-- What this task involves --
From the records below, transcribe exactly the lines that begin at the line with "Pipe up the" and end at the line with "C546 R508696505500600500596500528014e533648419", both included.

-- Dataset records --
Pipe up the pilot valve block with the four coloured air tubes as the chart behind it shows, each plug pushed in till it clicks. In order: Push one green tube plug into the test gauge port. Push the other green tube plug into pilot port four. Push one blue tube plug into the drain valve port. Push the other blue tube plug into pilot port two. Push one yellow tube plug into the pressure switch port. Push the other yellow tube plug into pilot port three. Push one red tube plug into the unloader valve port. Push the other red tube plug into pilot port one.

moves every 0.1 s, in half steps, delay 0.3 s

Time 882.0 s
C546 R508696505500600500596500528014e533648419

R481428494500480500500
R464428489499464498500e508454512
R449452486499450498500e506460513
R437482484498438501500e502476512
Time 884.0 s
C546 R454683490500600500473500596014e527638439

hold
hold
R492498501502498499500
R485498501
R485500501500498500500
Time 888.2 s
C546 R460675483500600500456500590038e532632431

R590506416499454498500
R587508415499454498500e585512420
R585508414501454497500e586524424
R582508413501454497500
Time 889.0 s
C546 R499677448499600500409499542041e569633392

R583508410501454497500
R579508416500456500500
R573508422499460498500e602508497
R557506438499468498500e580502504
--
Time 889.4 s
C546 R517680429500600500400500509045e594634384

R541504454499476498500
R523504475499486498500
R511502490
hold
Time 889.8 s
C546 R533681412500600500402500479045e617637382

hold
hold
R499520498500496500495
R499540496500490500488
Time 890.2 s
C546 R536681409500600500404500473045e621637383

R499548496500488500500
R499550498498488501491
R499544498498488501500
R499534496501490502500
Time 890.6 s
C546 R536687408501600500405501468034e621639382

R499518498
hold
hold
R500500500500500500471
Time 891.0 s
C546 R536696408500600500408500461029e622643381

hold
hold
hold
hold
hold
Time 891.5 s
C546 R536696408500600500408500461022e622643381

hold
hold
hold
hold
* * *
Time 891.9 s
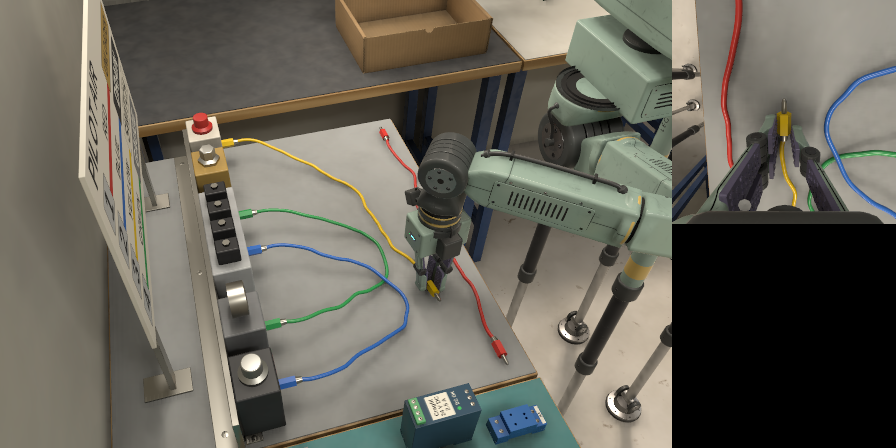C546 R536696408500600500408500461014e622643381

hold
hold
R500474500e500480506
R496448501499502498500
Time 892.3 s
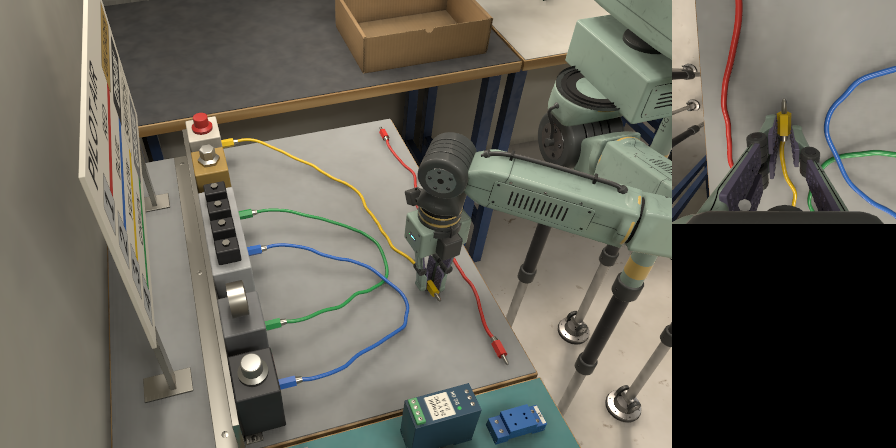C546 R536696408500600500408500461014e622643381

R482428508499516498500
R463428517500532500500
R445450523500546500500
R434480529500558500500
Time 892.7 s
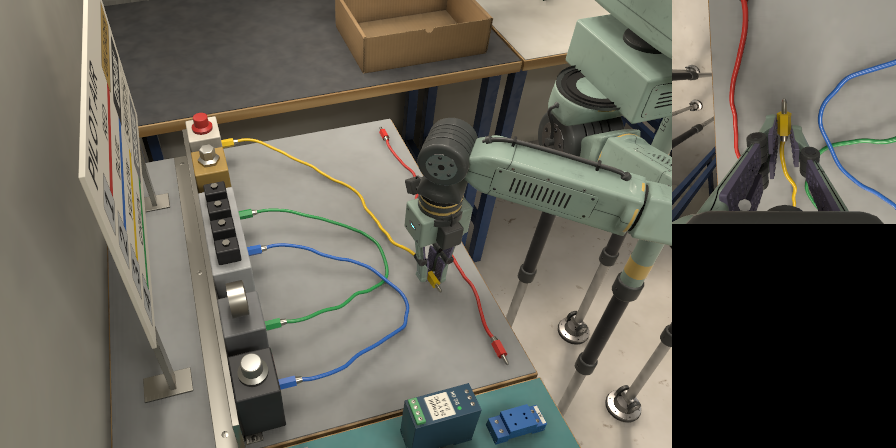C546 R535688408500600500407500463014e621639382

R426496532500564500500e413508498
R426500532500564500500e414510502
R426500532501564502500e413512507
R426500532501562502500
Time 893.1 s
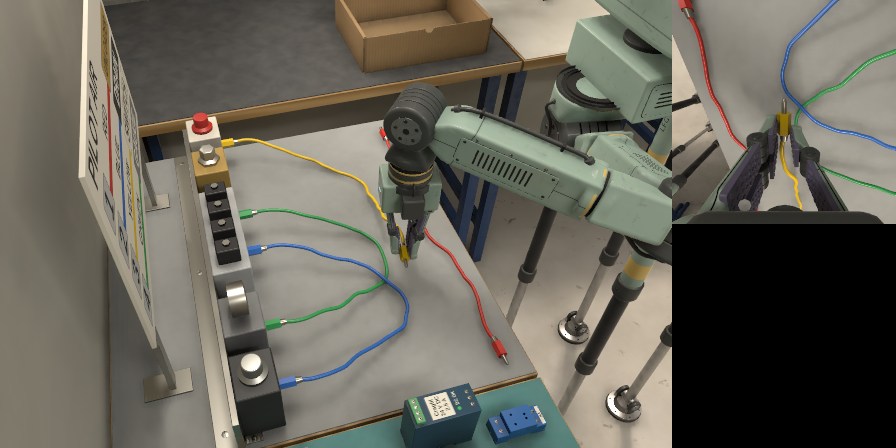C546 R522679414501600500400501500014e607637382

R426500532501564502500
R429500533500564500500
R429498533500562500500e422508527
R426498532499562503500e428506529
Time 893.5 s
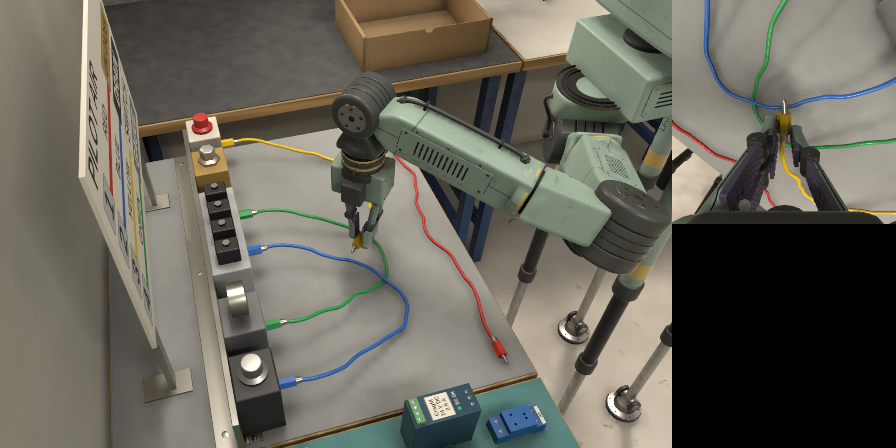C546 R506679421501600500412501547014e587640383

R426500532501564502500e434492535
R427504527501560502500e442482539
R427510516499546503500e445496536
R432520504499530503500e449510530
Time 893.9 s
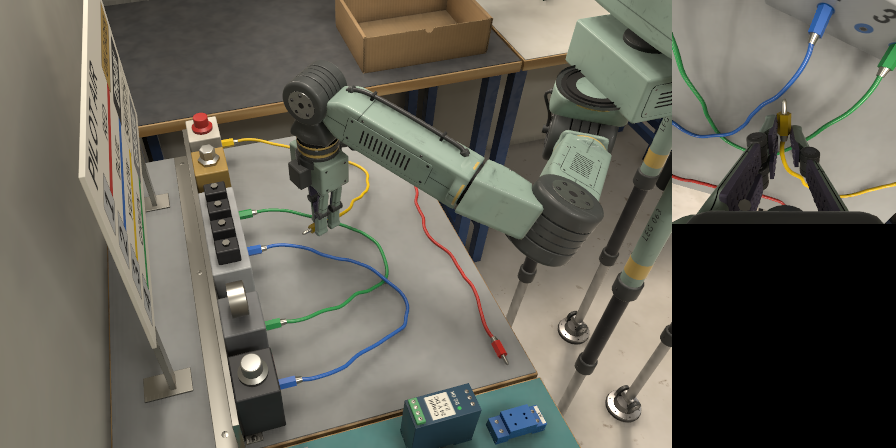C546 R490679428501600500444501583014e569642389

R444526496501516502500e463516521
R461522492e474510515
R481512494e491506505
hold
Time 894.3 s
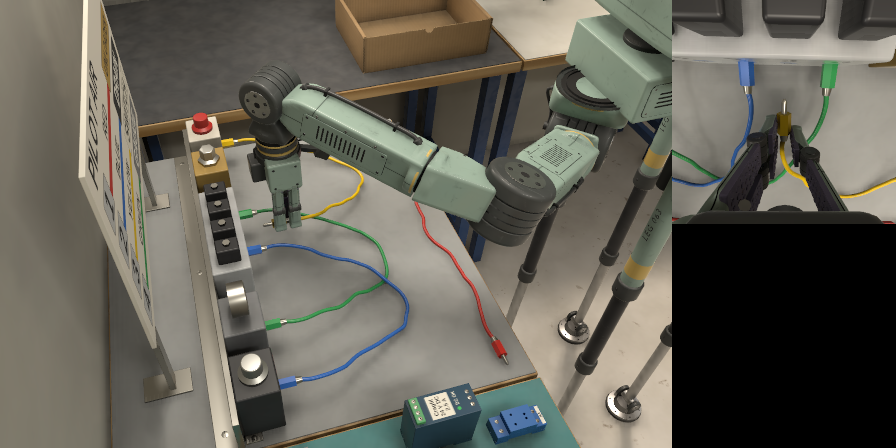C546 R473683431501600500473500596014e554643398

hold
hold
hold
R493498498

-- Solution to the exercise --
Pipe up the pilot valve block with the four coloured air tubes as the chart behind it shows, each plug pushed in till it clicks. In order: Push one green tube plug into the test gauge port. Push the other green tube plug into pilot port four. Push one blue tube plug into the drain valve port. Push the other blue tube plug into pilot port two. Push one yellow tube plug into the pressure switch port. Push the other yellow tube plug into pilot port three. Push one red tube plug into the unloader valve port. Push the other red tube plug into pilot port one.

moves every 0.1 s, in half steps, delay 0.3 s

Time 882.0 s
C546 R508696505500600500596500528014e533648419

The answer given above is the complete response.